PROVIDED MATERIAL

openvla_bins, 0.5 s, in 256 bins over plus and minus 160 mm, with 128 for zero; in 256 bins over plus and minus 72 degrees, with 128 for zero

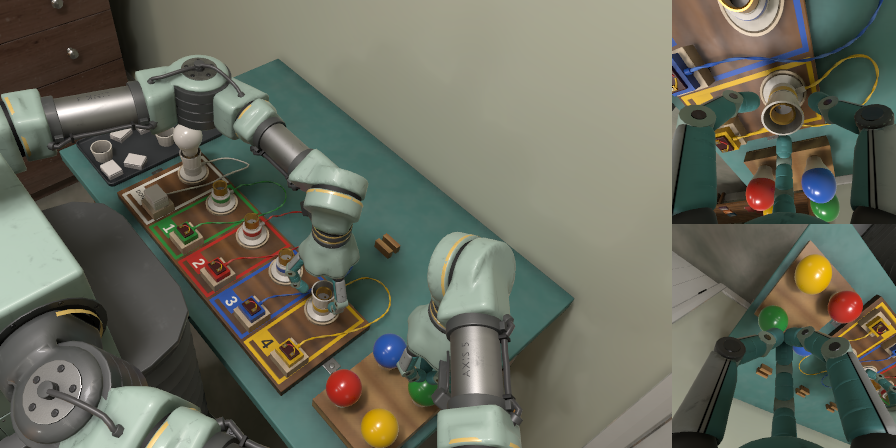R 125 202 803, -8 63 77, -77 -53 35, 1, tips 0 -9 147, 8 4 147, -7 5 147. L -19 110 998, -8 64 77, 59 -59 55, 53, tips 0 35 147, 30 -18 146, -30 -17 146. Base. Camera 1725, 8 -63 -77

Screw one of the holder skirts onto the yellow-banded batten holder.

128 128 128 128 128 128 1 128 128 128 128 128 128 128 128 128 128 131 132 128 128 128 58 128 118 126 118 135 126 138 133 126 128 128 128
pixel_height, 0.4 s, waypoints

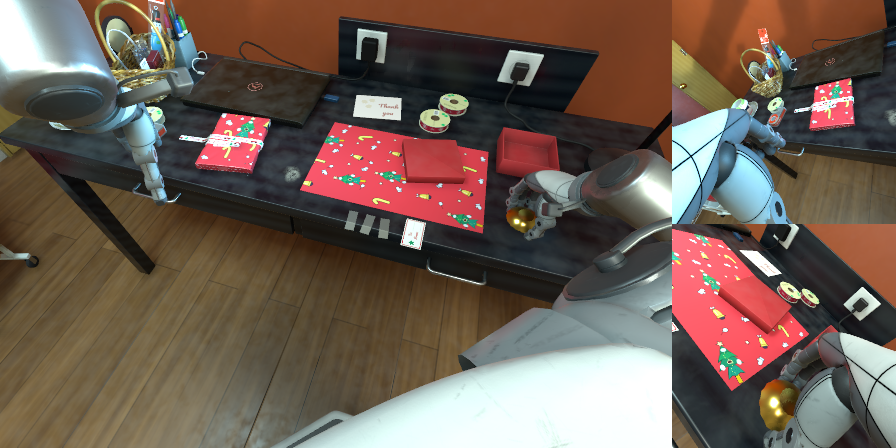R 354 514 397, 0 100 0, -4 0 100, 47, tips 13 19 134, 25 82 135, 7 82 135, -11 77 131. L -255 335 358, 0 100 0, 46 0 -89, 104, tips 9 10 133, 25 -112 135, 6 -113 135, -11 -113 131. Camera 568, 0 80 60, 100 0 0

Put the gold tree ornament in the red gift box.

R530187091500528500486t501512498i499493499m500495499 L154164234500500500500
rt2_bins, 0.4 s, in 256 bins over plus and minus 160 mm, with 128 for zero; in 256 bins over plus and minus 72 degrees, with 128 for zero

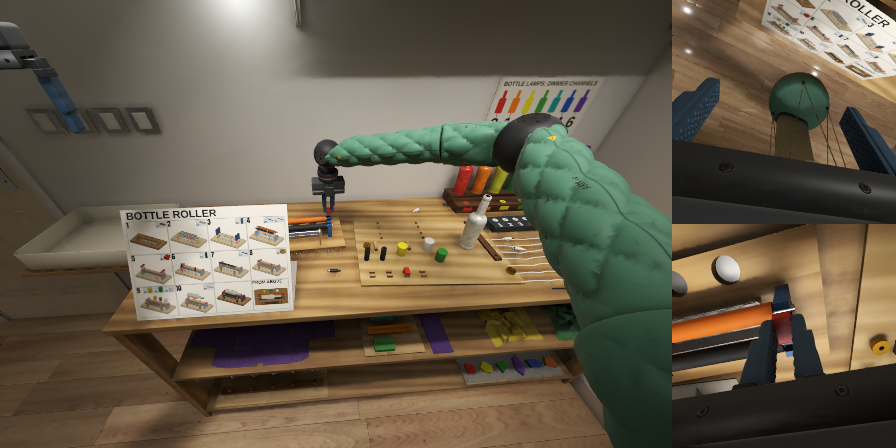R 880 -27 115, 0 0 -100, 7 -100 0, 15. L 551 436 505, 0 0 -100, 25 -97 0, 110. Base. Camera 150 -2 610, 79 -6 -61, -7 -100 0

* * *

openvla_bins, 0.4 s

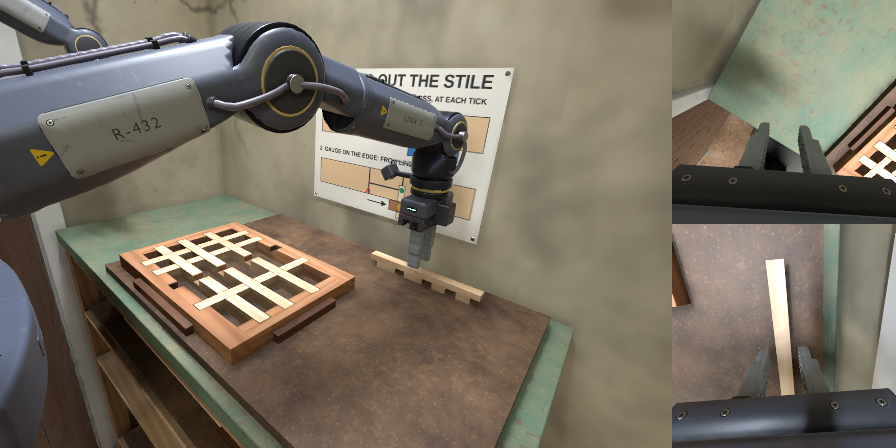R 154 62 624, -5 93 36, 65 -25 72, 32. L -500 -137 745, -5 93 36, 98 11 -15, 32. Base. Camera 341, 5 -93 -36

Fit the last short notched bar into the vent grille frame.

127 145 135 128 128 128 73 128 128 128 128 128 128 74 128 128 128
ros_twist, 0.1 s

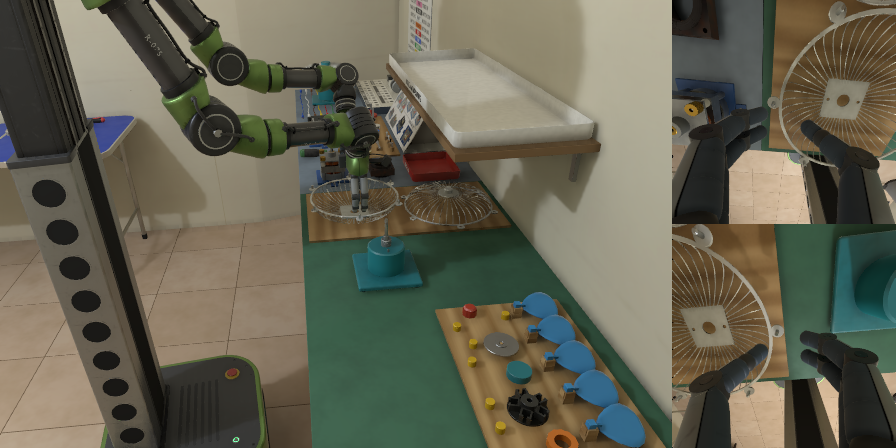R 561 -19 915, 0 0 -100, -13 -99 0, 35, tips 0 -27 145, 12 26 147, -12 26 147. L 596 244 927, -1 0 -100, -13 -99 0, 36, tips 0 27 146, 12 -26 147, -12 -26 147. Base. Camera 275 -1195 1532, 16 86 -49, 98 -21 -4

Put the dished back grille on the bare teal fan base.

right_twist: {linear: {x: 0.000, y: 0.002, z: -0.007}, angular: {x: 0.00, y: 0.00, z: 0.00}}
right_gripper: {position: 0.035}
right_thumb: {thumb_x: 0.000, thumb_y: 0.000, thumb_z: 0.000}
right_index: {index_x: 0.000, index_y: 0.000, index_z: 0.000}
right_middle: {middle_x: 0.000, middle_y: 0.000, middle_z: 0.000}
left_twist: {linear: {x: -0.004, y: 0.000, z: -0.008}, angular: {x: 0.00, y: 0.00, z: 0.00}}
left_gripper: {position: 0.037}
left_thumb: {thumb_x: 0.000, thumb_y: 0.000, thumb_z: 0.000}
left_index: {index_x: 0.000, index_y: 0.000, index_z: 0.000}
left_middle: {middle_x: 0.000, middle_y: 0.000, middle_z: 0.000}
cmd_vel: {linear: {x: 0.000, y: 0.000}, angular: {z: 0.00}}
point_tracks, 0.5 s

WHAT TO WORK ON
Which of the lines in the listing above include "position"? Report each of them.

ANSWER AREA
right_gripper: {position: 0.035}
left_gripper: {position: 0.037}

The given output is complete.